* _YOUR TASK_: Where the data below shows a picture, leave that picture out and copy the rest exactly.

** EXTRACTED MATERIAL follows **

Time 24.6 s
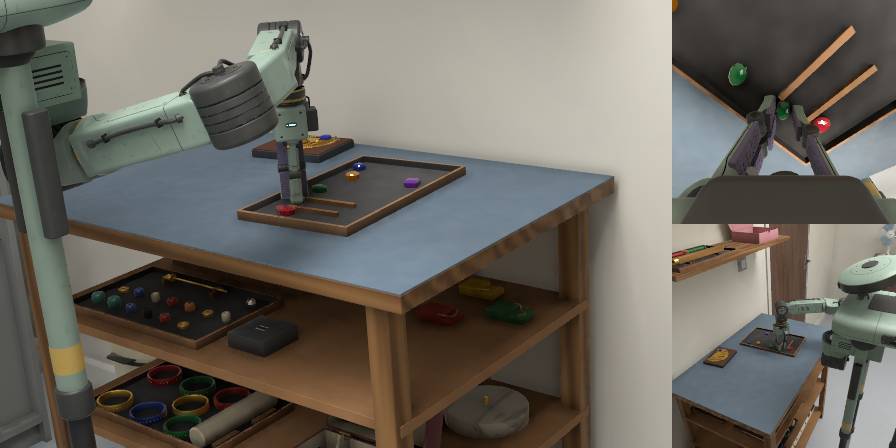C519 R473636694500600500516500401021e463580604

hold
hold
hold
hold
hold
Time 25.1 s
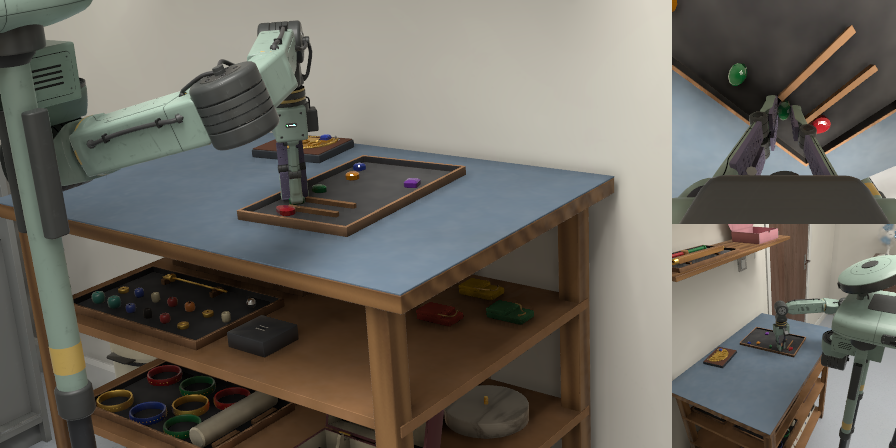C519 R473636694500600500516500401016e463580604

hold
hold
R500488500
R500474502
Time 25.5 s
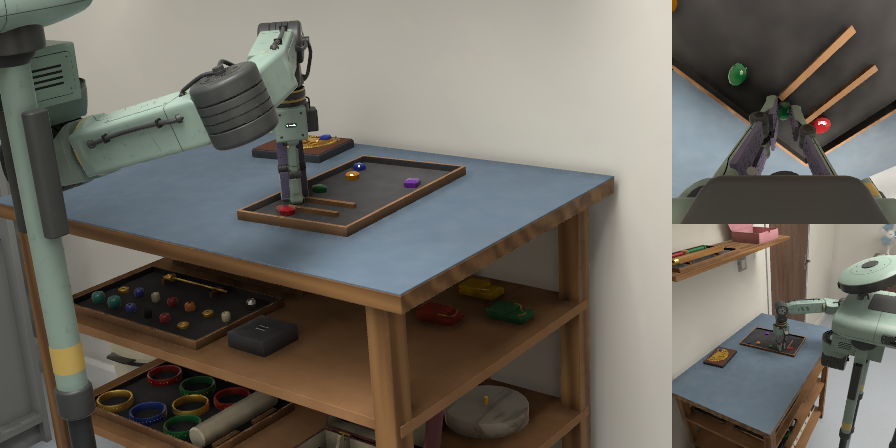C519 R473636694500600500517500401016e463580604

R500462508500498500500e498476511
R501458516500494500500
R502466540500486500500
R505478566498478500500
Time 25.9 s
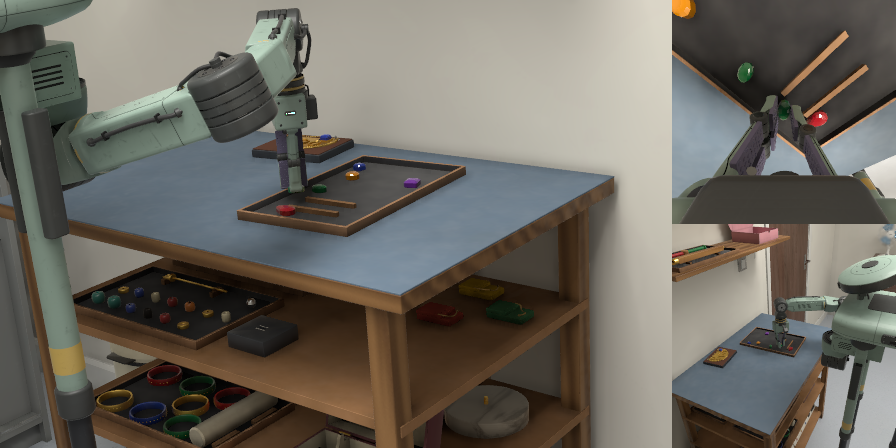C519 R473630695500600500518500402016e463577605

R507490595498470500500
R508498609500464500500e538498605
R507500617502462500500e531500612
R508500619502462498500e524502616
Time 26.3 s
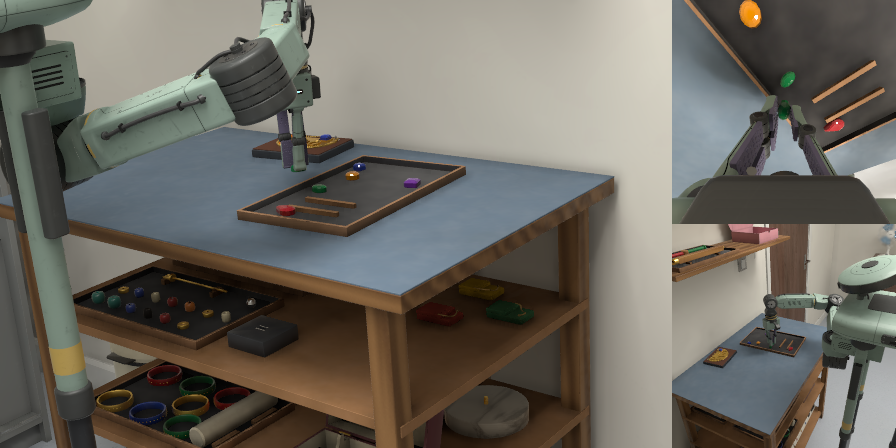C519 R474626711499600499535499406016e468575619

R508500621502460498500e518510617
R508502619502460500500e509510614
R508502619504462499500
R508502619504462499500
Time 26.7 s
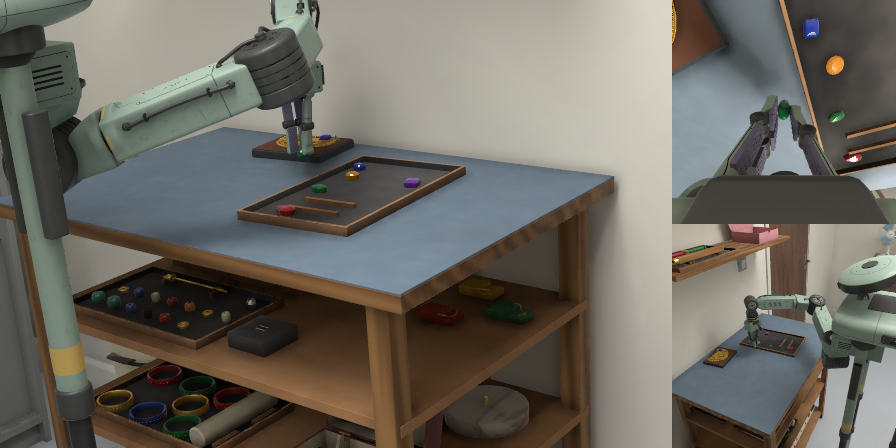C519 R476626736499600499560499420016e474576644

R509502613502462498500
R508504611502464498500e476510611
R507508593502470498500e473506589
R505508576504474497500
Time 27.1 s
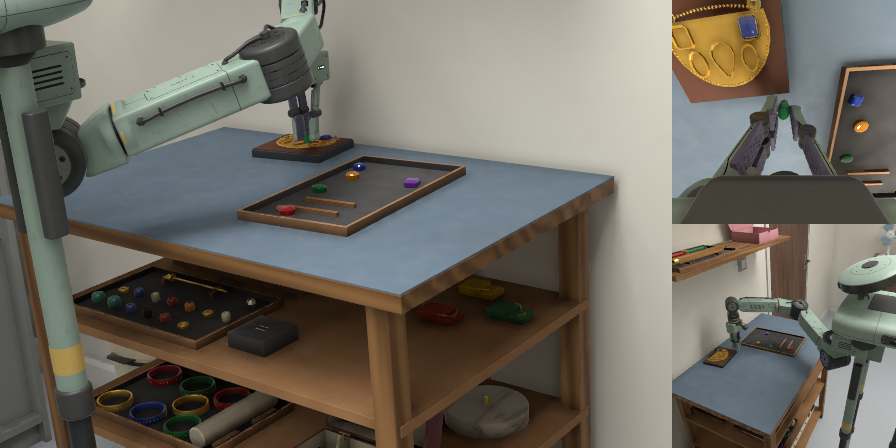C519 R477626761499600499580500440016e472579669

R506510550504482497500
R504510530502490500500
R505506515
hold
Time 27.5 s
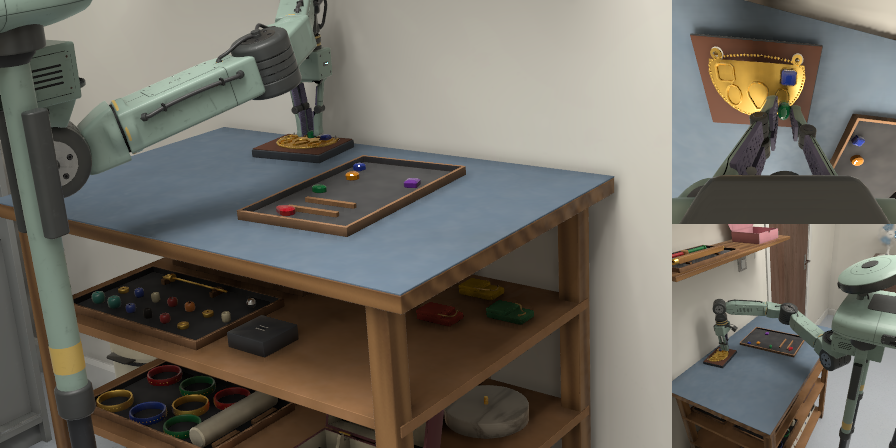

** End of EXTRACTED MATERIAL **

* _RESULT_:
Time 24.6 s
C519 R473636694500600500516500401021e463580604

hold
hold
hold
hold
hold
Time 25.1 s
C519 R473636694500600500516500401016e463580604

hold
hold
R500488500
R500474502
Time 25.5 s
C519 R473636694500600500517500401016e463580604

R500462508500498500500e498476511
R501458516500494500500
R502466540500486500500
R505478566498478500500
Time 25.9 s
C519 R473630695500600500518500402016e463577605

R507490595498470500500
R508498609500464500500e538498605
R507500617502462500500e531500612
R508500619502462498500e524502616
Time 26.3 s
C519 R474626711499600499535499406016e468575619

R508500621502460498500e518510617
R508502619502460500500e509510614
R508502619504462499500
R508502619504462499500
Time 26.7 s
C519 R476626736499600499560499420016e474576644

R509502613502462498500
R508504611502464498500e476510611
R507508593502470498500e473506589
R505508576504474497500
Time 27.1 s
C519 R477626761499600499580500440016e472579669

R506510550504482497500
R504510530502490500500
R505506515
hold
Time 27.5 s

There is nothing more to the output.